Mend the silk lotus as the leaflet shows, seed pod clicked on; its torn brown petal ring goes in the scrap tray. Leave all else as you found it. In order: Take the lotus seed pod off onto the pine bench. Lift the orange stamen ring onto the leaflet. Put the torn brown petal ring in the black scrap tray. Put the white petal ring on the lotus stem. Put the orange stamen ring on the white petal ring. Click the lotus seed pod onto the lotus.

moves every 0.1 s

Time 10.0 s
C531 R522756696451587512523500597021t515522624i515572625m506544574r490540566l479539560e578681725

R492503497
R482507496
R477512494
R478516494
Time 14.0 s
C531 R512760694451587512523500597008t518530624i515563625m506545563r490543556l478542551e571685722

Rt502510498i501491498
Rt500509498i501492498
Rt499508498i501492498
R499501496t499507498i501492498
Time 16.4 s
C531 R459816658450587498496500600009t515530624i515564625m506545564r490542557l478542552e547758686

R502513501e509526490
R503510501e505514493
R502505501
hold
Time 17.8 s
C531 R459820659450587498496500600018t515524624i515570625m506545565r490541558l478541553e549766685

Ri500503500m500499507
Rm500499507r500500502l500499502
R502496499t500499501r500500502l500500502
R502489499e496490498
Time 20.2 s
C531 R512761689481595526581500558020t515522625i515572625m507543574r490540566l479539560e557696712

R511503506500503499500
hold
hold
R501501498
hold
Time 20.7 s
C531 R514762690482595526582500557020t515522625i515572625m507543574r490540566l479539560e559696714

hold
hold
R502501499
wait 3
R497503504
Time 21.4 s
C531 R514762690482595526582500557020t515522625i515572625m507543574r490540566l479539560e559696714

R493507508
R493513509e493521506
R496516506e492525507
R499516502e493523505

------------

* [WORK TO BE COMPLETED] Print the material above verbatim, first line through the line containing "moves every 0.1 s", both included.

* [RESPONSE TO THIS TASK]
Mend the silk lotus as the leaflet shows, seed pod clicked on; its torn brown petal ring goes in the scrap tray. Leave all else as you found it. In order: Take the lotus seed pod off onto the pine bench. Lift the orange stamen ring onto the leaflet. Put the torn brown petal ring in the black scrap tray. Put the white petal ring on the lotus stem. Put the orange stamen ring on the white petal ring. Click the lotus seed pod onto the lotus.

moves every 0.1 s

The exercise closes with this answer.